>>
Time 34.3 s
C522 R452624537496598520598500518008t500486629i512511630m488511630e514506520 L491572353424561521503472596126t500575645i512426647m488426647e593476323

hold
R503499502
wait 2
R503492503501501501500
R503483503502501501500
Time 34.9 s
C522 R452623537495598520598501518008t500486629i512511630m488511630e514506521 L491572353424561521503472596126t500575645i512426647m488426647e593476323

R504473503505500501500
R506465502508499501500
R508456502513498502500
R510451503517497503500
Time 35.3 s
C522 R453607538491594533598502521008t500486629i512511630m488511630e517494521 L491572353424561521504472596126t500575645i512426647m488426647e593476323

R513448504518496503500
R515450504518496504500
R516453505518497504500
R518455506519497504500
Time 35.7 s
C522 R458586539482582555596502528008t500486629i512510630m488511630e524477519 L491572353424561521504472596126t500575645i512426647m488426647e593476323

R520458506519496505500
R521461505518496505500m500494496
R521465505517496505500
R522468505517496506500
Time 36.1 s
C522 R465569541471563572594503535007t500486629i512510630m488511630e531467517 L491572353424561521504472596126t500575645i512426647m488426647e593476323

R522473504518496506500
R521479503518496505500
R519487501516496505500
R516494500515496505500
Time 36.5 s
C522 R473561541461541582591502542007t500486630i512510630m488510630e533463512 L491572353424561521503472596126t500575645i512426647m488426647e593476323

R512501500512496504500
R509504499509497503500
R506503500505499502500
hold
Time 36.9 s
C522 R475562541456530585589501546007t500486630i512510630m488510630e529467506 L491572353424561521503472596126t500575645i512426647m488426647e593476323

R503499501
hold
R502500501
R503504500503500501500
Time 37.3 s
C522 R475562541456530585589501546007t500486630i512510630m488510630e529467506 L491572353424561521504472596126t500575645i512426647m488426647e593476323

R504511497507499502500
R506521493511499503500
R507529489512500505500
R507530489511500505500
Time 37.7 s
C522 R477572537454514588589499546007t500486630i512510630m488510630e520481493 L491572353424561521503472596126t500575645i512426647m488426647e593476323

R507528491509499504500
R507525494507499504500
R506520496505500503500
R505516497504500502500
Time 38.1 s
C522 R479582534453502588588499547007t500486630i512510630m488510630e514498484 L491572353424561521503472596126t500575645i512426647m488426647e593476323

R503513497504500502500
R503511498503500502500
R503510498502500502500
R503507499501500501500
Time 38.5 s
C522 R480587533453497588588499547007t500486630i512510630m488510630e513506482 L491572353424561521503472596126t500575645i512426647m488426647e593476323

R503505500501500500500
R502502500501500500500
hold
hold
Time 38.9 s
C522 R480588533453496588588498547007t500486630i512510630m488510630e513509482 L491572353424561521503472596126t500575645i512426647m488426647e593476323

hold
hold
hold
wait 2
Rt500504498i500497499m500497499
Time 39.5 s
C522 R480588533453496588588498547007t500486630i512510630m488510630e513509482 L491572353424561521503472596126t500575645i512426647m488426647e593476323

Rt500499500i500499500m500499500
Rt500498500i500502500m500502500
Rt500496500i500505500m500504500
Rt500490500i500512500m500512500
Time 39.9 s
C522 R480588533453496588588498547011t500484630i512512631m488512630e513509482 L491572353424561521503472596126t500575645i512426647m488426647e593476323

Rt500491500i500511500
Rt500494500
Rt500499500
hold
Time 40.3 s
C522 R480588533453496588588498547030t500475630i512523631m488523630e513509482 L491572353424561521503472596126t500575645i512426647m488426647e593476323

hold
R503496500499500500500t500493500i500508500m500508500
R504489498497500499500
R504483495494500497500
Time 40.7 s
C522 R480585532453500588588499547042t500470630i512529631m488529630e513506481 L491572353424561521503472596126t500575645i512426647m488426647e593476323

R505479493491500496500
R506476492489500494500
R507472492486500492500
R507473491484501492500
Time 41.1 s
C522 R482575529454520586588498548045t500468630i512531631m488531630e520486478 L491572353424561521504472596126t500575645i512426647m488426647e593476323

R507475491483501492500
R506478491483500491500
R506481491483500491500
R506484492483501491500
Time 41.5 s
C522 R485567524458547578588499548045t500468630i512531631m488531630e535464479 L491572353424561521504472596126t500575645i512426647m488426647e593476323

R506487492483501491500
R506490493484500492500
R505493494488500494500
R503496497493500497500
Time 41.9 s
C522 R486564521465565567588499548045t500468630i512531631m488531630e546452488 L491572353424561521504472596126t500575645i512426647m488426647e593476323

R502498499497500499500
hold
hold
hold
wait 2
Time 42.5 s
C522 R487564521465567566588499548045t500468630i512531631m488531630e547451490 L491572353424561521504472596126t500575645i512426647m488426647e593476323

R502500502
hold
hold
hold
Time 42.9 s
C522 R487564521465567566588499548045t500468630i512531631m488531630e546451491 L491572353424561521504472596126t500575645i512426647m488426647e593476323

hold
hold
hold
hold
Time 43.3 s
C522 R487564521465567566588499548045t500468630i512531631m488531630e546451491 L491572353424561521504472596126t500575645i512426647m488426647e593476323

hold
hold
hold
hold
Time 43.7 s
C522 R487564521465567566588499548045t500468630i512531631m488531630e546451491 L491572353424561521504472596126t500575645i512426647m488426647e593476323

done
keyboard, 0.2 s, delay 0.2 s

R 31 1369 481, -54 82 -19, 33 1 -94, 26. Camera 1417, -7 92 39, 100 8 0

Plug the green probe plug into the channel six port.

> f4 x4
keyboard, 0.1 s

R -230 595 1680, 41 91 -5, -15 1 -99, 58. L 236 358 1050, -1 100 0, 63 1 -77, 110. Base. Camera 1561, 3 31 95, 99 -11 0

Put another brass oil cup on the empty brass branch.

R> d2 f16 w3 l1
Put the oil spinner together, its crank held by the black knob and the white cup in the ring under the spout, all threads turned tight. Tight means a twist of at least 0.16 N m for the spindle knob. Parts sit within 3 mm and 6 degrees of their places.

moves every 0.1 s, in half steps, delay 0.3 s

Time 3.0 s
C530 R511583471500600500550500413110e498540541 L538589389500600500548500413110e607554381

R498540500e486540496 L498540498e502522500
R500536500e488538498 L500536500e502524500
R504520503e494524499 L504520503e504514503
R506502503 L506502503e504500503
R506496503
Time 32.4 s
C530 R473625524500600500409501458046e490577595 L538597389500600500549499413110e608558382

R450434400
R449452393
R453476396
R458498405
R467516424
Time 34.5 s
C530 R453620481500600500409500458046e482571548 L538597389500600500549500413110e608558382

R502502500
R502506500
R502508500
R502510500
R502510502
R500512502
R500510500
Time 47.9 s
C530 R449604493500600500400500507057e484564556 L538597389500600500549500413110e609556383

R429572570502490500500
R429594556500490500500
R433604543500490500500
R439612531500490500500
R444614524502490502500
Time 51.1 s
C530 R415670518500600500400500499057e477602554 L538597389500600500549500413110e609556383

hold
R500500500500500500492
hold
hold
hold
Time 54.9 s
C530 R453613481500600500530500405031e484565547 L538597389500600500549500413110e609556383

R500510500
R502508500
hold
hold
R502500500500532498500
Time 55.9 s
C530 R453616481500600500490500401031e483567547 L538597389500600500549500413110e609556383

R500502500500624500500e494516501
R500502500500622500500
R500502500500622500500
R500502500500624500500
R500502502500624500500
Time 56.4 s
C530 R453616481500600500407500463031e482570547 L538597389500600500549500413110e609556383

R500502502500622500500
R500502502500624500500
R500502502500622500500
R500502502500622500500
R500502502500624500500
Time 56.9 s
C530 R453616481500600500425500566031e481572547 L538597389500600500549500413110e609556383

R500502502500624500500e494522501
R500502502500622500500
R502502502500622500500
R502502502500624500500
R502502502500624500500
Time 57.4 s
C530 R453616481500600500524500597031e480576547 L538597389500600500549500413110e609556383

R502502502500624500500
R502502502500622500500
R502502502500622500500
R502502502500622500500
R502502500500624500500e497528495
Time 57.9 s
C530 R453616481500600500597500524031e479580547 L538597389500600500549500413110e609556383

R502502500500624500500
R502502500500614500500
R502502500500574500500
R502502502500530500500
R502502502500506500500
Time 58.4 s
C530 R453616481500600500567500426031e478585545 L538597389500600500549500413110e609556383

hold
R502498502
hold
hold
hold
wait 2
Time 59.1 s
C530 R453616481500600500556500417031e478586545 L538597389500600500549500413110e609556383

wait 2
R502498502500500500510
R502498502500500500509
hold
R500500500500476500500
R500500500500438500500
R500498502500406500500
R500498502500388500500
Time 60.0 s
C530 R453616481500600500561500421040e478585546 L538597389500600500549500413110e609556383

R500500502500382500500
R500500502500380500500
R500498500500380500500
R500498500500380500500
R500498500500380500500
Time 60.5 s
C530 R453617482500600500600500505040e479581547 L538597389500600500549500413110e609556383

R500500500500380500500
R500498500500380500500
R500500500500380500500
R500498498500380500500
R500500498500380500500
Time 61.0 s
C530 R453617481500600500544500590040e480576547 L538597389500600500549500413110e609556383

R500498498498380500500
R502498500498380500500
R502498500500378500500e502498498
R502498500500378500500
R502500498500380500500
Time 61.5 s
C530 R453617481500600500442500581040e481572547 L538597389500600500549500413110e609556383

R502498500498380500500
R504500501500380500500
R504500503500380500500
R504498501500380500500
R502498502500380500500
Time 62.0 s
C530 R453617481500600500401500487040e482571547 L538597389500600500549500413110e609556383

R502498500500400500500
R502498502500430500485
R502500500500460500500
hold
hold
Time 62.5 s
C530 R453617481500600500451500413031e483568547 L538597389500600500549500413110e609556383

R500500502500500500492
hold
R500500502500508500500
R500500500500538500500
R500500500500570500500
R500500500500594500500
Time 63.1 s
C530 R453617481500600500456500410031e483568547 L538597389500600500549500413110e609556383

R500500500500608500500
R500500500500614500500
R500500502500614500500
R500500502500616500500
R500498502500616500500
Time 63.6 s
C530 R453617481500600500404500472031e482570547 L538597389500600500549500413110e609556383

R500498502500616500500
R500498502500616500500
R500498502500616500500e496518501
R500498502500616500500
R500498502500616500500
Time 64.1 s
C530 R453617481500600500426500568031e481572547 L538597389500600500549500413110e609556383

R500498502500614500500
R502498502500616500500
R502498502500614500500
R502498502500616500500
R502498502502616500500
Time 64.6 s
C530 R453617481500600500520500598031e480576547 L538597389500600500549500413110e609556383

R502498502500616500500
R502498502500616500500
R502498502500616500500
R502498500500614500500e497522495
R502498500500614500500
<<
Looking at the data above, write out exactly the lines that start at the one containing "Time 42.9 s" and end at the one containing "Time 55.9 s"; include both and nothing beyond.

Time 42.9 s
C522 R487564521465567566588499548045t500468630i512531631m488531630e546451491 L491572353424561521504472596126t500575645i512426647m488426647e593476323

hold
hold
hold
hold
Time 43.3 s
C522 R487564521465567566588499548045t500468630i512531631m488531630e546451491 L491572353424561521504472596126t500575645i512426647m488426647e593476323

hold
hold
hold
hold
Time 43.7 s
C522 R487564521465567566588499548045t500468630i512531631m488531630e546451491 L491572353424561521504472596126t500575645i512426647m488426647e593476323

done
keyboard, 0.2 s, delay 0.2 s

R 31 1369 481, -54 82 -19, 33 1 -94, 26. Camera 1417, -7 92 39, 100 8 0

Plug the green probe plug into the channel six port.

> f4 x4
keyboard, 0.1 s

R -230 595 1680, 41 91 -5, -15 1 -99, 58. L 236 358 1050, -1 100 0, 63 1 -77, 110. Base. Camera 1561, 3 31 95, 99 -11 0

Put another brass oil cup on the empty brass branch.

R> d2 f16 w3 l1
Put the oil spinner together, its crank held by the black knob and the white cup in the ring under the spout, all threads turned tight. Tight means a twist of at least 0.16 N m for the spindle knob. Parts sit within 3 mm and 6 degrees of their places.

moves every 0.1 s, in half steps, delay 0.3 s

Time 3.0 s
C530 R511583471500600500550500413110e498540541 L538589389500600500548500413110e607554381

R498540500e486540496 L498540498e502522500
R500536500e488538498 L500536500e502524500
R504520503e494524499 L504520503e504514503
R506502503 L506502503e504500503
R506496503
Time 32.4 s
C530 R473625524500600500409501458046e490577595 L538597389500600500549499413110e608558382

R450434400
R449452393
R453476396
R458498405
R467516424
Time 34.5 s
C530 R453620481500600500409500458046e482571548 L538597389500600500549500413110e608558382

R502502500
R502506500
R502508500
R502510500
R502510502
R500512502
R500510500
Time 47.9 s
C530 R449604493500600500400500507057e484564556 L538597389500600500549500413110e609556383

R429572570502490500500
R429594556500490500500
R433604543500490500500
R439612531500490500500
R444614524502490502500
Time 51.1 s
C530 R415670518500600500400500499057e477602554 L538597389500600500549500413110e609556383

hold
R500500500500500500492
hold
hold
hold
Time 54.9 s
C530 R453613481500600500530500405031e484565547 L538597389500600500549500413110e609556383

R500510500
R502508500
hold
hold
R502500500500532498500
Time 55.9 s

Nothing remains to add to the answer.